C’est là un des grands thèmes qui parcourt ma biographie, avec le vol, la rupture, la vitesse, la mélancolie, l’histoire, la contemporanéité, autres « valeurs » majeures du cinéma et de l’existence de Godard. Il construit son art, mais aussi sa vie, sur la ruine, c’est indéniable. Tout ce qui marche, ce qui fonctionne, lui paraît facile, une recette à nier et à détruire. Un tournage de Godard se passe bien quand il se passe mal, c’est une énergie noire et négative qui irrigue ses films, fait naître par la tension et le malaise des relations et des histoires à filmer. Quand une représentation de lui-même s’impose, il la casse, de façon iconoclaste et brutale, rendant alors son œuvre illisible, invisible, pour mieux l’imposer cependant, tel un renouveau, une autre expérience. C’est ainsi que se succèdent les « périodes » de son cinéma et de sa vie. Car son œuvre et sa vie sont sur ce point inséparables — d’où l’intérêt biographique, contrairement à ce qu’il prétend.

À ces moments où il casse ses films correspondent des moments où il se détruit lui-même : pulsions et passages à l’acte suicidaires, accidents, exils, replis anonymes, entrées en clandestinité,… C’est vrai en 1967, quand il renie le cinéma qu’il a fait auparavant et fuit l’icône culturelle sixties qu’il est devenu ; c’est encore vrai en 1987, quand il cesse de jouer le jeu du bouffon médiatique qu’il a inventé avec la télévision et brise en mille morceaux les films à succès (relatif, mais deux millions d’entrées en France de Sauve qui peut à Je vous salue Marie) ; c’est toujours vrai en mai 2010, quand il fait faux bond au Festival de Cannes, liquide son atelier de Rolle, évoque son « dernier » film… D’une certaine façon, Jean-Luc Godard est mort, désormais. Mais son cinéma vit encore, il est toujours notre contemporain.

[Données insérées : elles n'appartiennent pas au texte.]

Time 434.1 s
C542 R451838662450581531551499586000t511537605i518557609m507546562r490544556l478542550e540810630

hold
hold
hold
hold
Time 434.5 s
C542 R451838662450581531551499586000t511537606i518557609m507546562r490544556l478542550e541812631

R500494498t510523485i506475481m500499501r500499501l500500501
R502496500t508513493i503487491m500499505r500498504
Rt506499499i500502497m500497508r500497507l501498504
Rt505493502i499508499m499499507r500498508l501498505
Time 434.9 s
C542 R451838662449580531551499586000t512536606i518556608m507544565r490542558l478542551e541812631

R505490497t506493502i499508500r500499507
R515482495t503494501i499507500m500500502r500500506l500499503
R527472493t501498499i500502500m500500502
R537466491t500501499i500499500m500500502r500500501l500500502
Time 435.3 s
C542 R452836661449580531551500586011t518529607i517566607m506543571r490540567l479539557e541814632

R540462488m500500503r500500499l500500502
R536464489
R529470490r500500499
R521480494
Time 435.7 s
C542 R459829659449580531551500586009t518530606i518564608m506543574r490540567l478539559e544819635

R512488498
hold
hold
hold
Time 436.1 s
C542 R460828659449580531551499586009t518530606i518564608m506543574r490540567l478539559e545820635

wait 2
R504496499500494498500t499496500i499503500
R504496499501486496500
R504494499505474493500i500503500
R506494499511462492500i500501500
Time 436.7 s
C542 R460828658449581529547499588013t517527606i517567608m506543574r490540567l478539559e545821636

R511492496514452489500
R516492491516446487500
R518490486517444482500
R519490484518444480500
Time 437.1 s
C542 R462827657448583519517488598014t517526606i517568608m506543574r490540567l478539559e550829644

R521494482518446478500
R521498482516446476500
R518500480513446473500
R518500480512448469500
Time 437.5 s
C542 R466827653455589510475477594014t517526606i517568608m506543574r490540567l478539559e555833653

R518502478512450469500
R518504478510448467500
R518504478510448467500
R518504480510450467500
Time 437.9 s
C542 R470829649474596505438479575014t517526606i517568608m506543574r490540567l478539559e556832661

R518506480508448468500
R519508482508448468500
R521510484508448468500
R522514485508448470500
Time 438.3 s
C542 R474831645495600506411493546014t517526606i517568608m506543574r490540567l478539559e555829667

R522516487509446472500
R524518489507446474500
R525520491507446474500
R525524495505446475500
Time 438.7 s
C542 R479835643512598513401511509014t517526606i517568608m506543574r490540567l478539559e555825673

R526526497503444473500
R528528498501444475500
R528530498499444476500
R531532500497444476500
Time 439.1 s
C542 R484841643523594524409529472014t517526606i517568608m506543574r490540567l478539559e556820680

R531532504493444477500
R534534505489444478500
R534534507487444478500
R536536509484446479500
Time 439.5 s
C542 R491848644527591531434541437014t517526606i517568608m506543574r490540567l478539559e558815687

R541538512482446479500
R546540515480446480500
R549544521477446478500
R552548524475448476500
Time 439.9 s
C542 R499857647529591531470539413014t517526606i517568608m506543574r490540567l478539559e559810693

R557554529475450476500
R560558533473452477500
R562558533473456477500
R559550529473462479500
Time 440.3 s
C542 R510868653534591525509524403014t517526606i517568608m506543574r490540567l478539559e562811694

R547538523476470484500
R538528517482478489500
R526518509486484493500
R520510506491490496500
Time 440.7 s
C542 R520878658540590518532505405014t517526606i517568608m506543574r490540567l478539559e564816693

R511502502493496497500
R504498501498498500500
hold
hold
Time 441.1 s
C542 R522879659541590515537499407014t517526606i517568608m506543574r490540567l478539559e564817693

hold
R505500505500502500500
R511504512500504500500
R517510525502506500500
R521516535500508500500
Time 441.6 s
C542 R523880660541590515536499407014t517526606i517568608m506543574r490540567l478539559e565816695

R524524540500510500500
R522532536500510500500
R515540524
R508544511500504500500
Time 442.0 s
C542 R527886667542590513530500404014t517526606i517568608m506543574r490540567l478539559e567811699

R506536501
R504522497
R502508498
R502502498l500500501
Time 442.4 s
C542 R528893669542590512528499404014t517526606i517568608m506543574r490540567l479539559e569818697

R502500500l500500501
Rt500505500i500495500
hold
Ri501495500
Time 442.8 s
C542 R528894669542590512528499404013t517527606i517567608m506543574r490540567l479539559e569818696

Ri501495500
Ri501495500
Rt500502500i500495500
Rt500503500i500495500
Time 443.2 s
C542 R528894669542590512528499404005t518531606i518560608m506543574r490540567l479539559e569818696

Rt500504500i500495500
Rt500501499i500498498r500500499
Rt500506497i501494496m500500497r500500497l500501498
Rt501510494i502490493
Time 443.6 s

L’argent est un sujet qui revient souvent dans votre livre.

C’est l’un des intérêts de Godard : l’argent n’est pas tabou, il le rend visible. Il ne cesse de le filmer, d’en faire la métaphore de la société contemporaine capitaliste, de le rapprocher de l’art, de la beauté, de l’exploitation, du sexe. Lui-même entretient un rapport fort à l’argent : il n’est pas forcément très riche, se dit toujours en faillite (des « problèmes de type grec », mais on ne le plaindra pas : il n’est pas sur la paille), mais tient à être payé, ce qu’il croit juste pour ce qu’il donne. Godard est indéniablement un homme d’argent, autant que le cinéma est un art d’argent. Surtout, il ne veut rien devoir à personne : son indépendance est farouche.